4 Responses for “Are raccoons multiplying on LBK?”

  1. randy fowler says:

    “It is time for the town to eliminate, eradicate, re-settle, remove, transport or export these creatures.

    Its hard to see your problem from the seat of Town Manager or other Public Official when you are to busy working on more important things .

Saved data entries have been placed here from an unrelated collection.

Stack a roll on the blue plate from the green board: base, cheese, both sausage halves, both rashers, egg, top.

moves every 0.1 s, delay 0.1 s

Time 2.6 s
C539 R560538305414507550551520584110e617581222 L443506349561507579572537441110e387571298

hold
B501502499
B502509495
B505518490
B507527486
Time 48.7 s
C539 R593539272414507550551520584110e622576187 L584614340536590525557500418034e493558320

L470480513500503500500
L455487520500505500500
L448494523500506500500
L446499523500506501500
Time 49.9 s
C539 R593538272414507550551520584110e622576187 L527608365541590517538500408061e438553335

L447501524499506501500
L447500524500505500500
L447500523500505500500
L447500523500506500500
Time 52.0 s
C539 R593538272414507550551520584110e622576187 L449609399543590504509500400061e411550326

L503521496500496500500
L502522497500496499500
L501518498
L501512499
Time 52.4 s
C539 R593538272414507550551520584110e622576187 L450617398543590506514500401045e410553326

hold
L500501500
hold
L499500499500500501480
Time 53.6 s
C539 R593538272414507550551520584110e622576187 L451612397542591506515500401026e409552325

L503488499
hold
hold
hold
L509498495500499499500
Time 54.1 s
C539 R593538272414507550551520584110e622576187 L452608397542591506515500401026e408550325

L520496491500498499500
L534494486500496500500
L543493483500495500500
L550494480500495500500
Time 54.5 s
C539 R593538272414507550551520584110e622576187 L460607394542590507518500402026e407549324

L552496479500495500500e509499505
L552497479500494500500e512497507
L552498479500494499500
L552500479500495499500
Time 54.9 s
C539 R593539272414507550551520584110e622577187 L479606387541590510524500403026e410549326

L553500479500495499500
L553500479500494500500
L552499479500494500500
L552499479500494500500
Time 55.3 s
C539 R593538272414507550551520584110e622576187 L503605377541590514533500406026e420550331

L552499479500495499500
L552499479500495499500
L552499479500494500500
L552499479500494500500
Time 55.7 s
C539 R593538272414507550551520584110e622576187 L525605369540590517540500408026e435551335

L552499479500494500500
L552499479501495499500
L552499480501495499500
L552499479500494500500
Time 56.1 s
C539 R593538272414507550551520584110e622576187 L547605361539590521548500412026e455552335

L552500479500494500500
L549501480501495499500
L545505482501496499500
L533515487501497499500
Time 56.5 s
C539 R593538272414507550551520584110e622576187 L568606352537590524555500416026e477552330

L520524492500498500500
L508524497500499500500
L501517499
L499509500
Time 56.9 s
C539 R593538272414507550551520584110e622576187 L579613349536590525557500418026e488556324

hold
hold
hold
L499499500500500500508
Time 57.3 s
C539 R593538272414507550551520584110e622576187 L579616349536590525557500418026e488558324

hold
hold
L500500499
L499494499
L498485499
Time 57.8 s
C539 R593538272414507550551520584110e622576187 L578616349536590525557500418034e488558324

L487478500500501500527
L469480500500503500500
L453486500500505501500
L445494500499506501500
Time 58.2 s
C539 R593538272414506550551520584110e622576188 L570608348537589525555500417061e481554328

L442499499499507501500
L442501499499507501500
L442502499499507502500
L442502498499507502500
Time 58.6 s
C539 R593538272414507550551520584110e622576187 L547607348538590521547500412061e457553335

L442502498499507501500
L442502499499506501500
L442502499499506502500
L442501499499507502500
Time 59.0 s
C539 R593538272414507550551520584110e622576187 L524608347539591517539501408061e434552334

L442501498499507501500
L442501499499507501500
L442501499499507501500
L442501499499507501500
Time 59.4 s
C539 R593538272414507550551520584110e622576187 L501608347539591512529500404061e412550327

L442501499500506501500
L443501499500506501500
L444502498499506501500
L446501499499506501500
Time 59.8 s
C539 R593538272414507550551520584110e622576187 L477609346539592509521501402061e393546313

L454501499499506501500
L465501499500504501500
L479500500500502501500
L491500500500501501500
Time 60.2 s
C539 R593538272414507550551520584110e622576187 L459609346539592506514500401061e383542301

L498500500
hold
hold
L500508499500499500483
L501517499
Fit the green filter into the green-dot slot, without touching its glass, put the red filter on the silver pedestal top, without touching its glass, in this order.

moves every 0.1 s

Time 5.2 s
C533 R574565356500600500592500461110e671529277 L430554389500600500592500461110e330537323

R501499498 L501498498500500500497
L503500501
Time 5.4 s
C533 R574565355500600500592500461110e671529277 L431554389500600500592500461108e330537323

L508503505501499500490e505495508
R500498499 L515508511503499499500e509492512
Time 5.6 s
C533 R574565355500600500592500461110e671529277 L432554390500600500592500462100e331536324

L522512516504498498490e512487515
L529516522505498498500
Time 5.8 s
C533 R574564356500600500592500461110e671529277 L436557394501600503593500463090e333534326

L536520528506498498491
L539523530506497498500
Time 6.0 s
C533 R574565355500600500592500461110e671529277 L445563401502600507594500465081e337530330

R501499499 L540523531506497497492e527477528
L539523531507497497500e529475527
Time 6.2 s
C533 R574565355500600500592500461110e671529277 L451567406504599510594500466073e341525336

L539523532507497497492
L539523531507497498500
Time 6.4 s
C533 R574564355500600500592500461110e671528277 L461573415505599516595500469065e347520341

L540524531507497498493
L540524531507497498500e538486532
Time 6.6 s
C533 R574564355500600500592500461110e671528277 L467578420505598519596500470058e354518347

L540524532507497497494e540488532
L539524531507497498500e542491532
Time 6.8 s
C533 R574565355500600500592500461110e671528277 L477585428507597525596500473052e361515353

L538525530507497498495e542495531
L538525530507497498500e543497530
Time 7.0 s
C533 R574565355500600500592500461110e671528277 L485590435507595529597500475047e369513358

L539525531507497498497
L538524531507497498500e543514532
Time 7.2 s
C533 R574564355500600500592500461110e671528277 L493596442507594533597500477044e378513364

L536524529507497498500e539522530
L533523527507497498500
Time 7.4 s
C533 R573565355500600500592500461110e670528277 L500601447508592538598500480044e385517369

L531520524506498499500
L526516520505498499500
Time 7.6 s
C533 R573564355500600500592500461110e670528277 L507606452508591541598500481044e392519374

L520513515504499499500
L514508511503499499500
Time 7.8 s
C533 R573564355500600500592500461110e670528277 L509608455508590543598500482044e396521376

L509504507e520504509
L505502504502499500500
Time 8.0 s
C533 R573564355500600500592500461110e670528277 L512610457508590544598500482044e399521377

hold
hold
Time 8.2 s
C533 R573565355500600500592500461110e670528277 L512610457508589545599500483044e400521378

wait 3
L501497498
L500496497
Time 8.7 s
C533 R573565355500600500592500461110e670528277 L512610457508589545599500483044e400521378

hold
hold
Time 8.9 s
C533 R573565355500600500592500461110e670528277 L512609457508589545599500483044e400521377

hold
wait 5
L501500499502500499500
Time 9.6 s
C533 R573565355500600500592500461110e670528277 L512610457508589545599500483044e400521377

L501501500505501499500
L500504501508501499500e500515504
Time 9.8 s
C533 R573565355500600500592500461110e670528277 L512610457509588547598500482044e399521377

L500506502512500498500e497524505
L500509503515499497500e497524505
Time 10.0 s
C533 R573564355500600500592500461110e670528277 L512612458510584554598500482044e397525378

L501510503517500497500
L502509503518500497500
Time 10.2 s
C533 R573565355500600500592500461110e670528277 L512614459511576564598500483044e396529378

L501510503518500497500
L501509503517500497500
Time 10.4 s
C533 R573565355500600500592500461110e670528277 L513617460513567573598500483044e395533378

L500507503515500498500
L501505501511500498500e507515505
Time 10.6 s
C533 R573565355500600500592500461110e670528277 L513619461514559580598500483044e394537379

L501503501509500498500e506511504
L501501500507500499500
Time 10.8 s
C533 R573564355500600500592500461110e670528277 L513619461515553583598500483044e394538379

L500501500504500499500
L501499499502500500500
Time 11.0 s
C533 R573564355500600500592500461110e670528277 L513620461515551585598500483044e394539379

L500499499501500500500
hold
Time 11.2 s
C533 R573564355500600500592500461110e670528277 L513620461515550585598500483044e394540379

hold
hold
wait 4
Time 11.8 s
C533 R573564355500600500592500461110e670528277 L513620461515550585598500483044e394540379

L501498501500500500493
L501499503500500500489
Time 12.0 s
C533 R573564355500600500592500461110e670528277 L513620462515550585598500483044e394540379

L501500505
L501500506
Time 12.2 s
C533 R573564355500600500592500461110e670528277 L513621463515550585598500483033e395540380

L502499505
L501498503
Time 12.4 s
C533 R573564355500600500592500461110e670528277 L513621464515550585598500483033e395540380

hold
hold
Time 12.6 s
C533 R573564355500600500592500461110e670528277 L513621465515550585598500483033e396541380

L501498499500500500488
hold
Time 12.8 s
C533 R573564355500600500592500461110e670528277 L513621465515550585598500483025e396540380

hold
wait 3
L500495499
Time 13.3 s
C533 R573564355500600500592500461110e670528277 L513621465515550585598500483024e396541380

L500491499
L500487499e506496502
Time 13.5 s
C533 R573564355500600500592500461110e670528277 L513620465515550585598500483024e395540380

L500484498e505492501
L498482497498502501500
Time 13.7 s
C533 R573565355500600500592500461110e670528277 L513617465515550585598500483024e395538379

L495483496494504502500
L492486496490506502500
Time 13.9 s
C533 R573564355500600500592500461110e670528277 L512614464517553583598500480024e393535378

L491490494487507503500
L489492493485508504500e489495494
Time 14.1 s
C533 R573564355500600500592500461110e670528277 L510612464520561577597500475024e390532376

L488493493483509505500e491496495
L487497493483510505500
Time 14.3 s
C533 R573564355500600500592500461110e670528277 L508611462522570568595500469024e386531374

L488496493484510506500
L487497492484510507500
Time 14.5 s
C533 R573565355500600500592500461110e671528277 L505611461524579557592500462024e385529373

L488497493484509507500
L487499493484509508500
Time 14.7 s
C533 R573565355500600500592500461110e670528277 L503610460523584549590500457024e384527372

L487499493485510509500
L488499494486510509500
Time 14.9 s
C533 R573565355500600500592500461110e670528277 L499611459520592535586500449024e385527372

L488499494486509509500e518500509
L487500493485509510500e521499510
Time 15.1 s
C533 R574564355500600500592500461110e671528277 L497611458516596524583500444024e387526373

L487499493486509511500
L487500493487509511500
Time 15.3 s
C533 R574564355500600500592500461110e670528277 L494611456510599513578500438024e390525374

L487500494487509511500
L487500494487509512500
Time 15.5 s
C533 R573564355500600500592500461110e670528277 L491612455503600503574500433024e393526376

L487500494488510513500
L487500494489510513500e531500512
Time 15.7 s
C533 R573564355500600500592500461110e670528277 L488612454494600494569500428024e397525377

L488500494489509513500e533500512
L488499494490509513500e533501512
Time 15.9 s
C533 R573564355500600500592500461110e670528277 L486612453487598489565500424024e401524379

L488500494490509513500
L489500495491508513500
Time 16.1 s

    help the people ,” Town of Longboat Key” keeping Longboat , Longboat.

  2. John Wild says:

    Cedars East has a large FDEP Conservation Easement which is chock-a-block FULL of Rocky Raccoon and his buddies. Protected by the laws against firing a weapon, and feeding at the dumpsters behind Euphemia Haye, Harry’s and Don Giovani, these bandits escape to the protected mangrove sanctuary where people are forbidden to go. Cedars East Condo Association has paid a “trapper” to catch them and haul them away at $165 a trip. They’re darn smart, however, and manage to avoid capture. When the trapper is putting cat food in the cages, and they’re eating scraps from Harry’s or Euphemia Haye, who says these are dumb animals. They’re eating better than most residents. If we could get permission to enter this protected enclave, and hire perhaps 200 out-of-work landscapers with leaf blowers and weed whackers, perhaps we could drive Rocky and his brethren up to the Village where they might develop a taste for peacock. Wonder if it tastes anything like pheasant?

  3. J. Lev says:

    If some of you were as smart-enough you might consider what I’m about to mention. Raccoons that are sickly or even rabid probably get that way not having enough to eat! And in my opinion most raccoons deserve to eat better than some of you. You people treat your dogs and cats like they were your children. You discipline them, you bathe them, you sleep with them, you brush their teeth, you groom them, you clothe them, you bring them to the doctors, you kiss them on the mouth when they’ve eaten their own feces and the list goes on…. Why haven’t you people realized that raccoon are more beautiful than your smelly, barking dogs and bird-killing cats??? God forbid any of you should feed a raccoon, right? Instead you’ve seem them as a nuissance, you’ve wanted them removed and even eradicated! I think some of you people are sick! What happens to stray dogs when they don’t have food to eat? They get sickly and go thru people’s rubbish barrels, right? If any of you decide to wake up and pull your heads out of your butts feed them once in a while or plant trees and shrubs in vacant areas that produce nuts and fruits that raccoons can eat! You might find less raccoons running around your neighborhoods desperately hungry and sickly looking for scraps! You might even find yourself someday loving a raccoon as much as your dogs. I used to have raccoons going thru my rubbish barrels every night. I hated it, but then I started thinking of a solution. I started feeding them and low and behold after a short time they would sit in my lap and eat grapes from my hand and would sniff my nose! I used to feed any animal that came in my yard. My house was located at the end of a dead-end street where I could get away with it. I used to hand-feed raccoons, skunks, opposum, fox, geese and swans. There’s nothing wrong with feeding certain wildlife. If we all fed the smaller critters around us they wouldn’t be wild anymore or sick! People would start loving them like you do already with your dogs and cats spending thousands on them each year…. People have been stupid in my opinion…. It’s people that have been wild AND cruel at times!

  4. J. Lev says:

    What’s so bad about feeding raccoons? It may sound crazy to many people and most of you dog-lovers, but if enough people fed raccoons and learned that they CAN become tame if treated right some people might easily even bring their raccoons to have them neutered to help control the population. There’s nothing wrong with feeding racccoons. Food keeps them healthier and happier as they are beautiful animals that God created with good reason. Plus raccoons are probably easier and safer to have around the house than pit bulls and many other types of dogs. They are probably even potty-trainable being as smart as they are!